There are no universally accepted meanings for a lot of them. Stick two trans people together and listen to them argue over the difference between a transvestite and a crossdresser. Listen to some transsexuals who want 'transgender' to mean 'transsexual' to the exclusion of people who are currently TG but aren't TS, versus people who fit the existing definition of 'transgender' and are trying to hold onto their rightful place beneath the umbrella (kind of giving away which side of that argument I'm on.) Some people believe that sexuality is about identity, attraction and romantic interest, while others believe it's solely about anatomy. So good luck getting a straight answer to anything, and don't take the first one you hear as gospel.

7

I thought I was cis hetero for the longest, but with some encouragement and understanding from my boyfriend, I was able to really look inside myself and find that I'm trans homo. 😛

7

Yup, that's me off to a tee.

From first becoming sexually aware, I was interested in boys rather than girls. I put this down to having little exposure to girls. As I got older, I was interested in girls too. But never in the lustful way towards female strangers that my peers seem to exhibit. I was never "Phwoarrr! Look at the arse on that!" I'm not someone who really notices strangers. I begin to notice (and sometimes develop feelings for people) once I start to get to know them. I've had a lot more crushes on males than I've had on females.

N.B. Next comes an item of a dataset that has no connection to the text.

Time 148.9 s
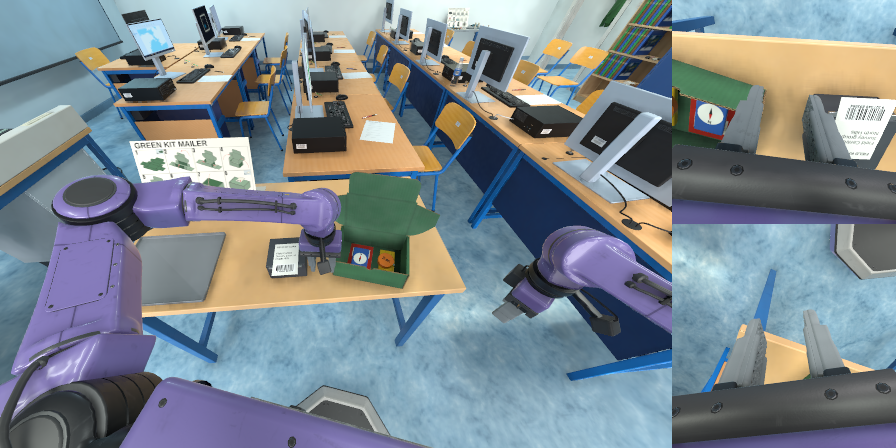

I had a few same sex experiments in my teens. Tried to come out to my mum as having a huge crush on a male friend and got a very bad reaction. I knew I could love women too, so I knuckled down and started to do that. And whenever I've been happy in a relationship with a woman, and the sex has been reasonably frequent, I've stopped thinking about intimacy with males. Yet whenever that's gone off the boil, it's always been male intimacy that I've fantasised about, unless I forced myself to fantasise about female intimacy (and yes, I used to do that.)

A failed experiment with a guy in my early 30s left me believing I was heterosexual with kinky fantasies about men. It was years later, when I was actually with a male I had feelings for, that it all fell into place. I suppose what's missing is a point of reference. People don't discuss the deepest, what they perceive to be darkest, parts of their sexuality. I thought perhaps it was normal for a heterosexual male to have kinky fantasies about being with other males and that sexuality was defined by what you did, not what you thought about.

The gender variance started as a brief phase around age 7 or 8. I didn't have access to girls' clothes that would fit me, but I used to take off my trousers, tie a cardigan around my waist and imagine that it was a skirt. Again, is this outside the parameters of normal experimentation for a cis male? Then it went away completely for many years. Once or twice, I'd experimented trying on my wife's underwear, and it did absolutely nothing for me. The idea of being any flavour of trans didn't even occur to me. It was a friend's fetish fairytale themed party that set the ball rolling for that. I did a sort of 'Goth fairy' thing (latex top and shorts, fishnets, platform boots, fairy wings, all black) and I was getting compliments left right and centre about the way I looked. I wanted those compliments again. So I bought my first skirt, top and pair of heels, and the rest is history.

And when I started doing it, and stopped trying to be 'a man', a lot of other things just seemed to fall into place. It moved from being purely a sexual thing, to being a comfort and social thing, and I found my niche identifying neither as a man nor a woman, and expressing as masculine or feminine as suited the situation and my mood.

Great post.

WOW!! grest story and thank you for sharing the adventure of discovery.